It’s showdown time: Online brokers are finally being forced to reveal the fees they will charge in the post-RDR world.

No longer can the holdouts mask their costs with commission. Over the next couple of months everyone will have to reveal their hand, because trail commission can no longer be paid from new investments from 6th April.

In other words, you will no longer be paying for superficially ‘free’ broker’s services via an inflated Ongoing Charge Figure (OCF) routed via your fund manager.

Take a look at our broker comparison table. Every firm in the commission-funded broker and fund supermarket categories will have to come clean on its prices shortly; don’t be fooled into thinking they’re offering a good deal until they’ve revealed their post-RDR fees.

Platform lucky dip

To attract new money from customers, brokers are now scrambling to offer what are known as Clean Class1 funds. And they will have to levy an explicit platform fee for their own services.

Clean Class funds are just a sweet-smelling, compliant variant of the old-style Unit Trust and OEIC funds that most brokers offer now. The difference is that the Clean Class funds have stripped out trail commission and platform fees from their OCF.

So generally Clean Class funds are cheaper than their Dirty counterparts – but then you’re stung for the broker’s fee on top.

At least you can see what you’re paying and to whom, but if you’re a passive investor like me, then your costs are expanding faster than the waistlines of the Western world.

Fund laundering

If you’re already sitting on a pile of Dirty Class funds, then one of two things is likely to happen:

Conversion – Your old funds will be converted into their equivalent Clean Class variant. This shouldn’t cost you anything and your broker should tell you if it’s happening. The unit amount and price of your new fund will likely be different to the old, but the value will be exactly the same.

You are not liable for Capital Gains Tax when your fund converts, even if you aren’t sheltered by an ISA or a SIPP.
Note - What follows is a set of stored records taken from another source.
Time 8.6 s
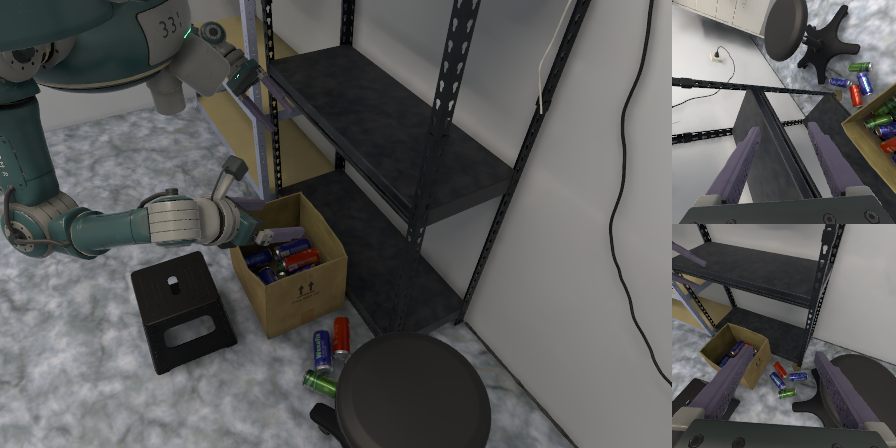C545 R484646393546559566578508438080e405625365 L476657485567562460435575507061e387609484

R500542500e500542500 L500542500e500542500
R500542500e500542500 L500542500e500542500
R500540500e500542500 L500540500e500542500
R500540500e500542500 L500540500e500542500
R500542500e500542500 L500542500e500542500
Stasis – Your dirty fund is closed to new investment. It can still grow / plummet in value, but you can’t put new money into it and it will continue to pump trail commission into whichever financial organ is feeding from it. Any regular investment scheme will cease but you can still sell your fund.
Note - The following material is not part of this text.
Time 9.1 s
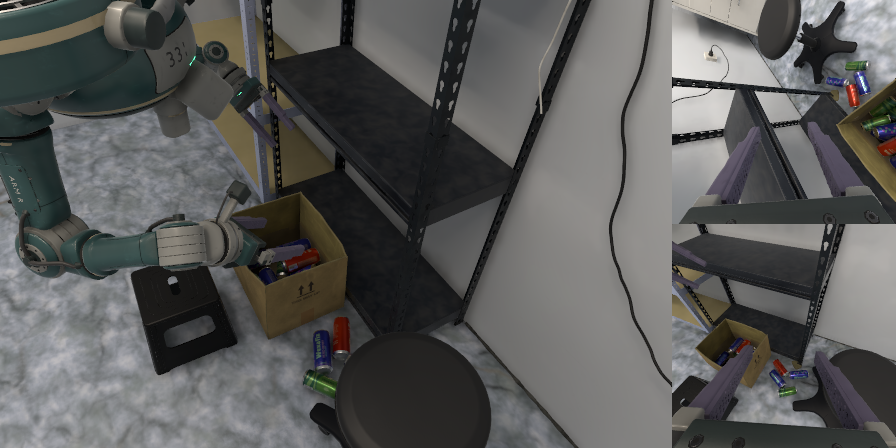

Even so-called legacy funds must stop commission payments by 6th April 2016, so they will all have to be converted by then.

Best broker bugaloo

By the end of the next few months we should finally have a good idea of how competitive our current favourite brokers are really going to be.

We’ll track the changes on our broker comparison table and keep you in the know.
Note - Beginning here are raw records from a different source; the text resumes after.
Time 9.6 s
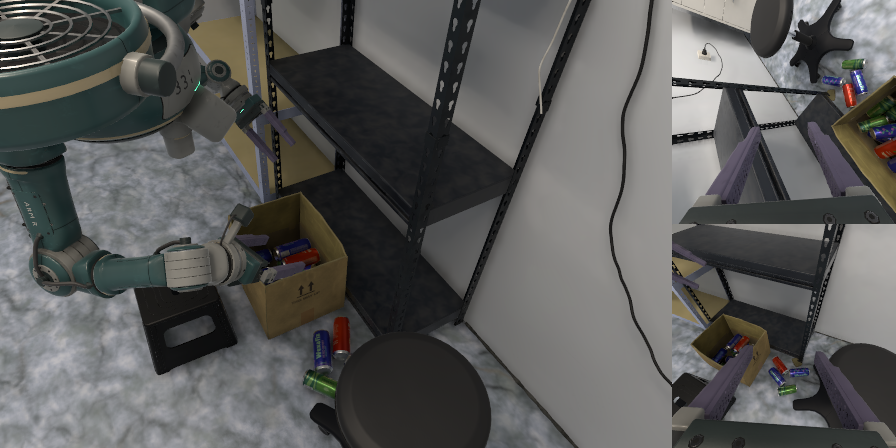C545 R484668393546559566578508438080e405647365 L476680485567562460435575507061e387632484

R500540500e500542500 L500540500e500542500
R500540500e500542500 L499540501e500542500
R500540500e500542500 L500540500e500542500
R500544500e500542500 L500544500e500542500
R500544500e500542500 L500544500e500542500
If you have a small portfolio (£30,000 or less) then look for a broker that charges a percentage of your assets and no dealing fees on funds. The current champion of the little guy is Charles Stanley Direct.

Investors with large portfolios suffer when fees aren’t capped, so look for a fixed cost broker. Interactive Investor looks very cheap now on that score, especially for families with multiple accounts.

Note that some brokers don’t charge a platform fee for Exchange Traded Funds (ETFs) in ISAs or trading accounts. This can work out well for large investors, as dealing fees make ETFs a costly business for anyone who can’t trade at least £300 a throw.2

If you want to leave your broker after a price hike then ask them to waive their exit fees. Some will do this automatically to offset bad PR and some will do it if you twist their arm. Others will just be complete gits about it.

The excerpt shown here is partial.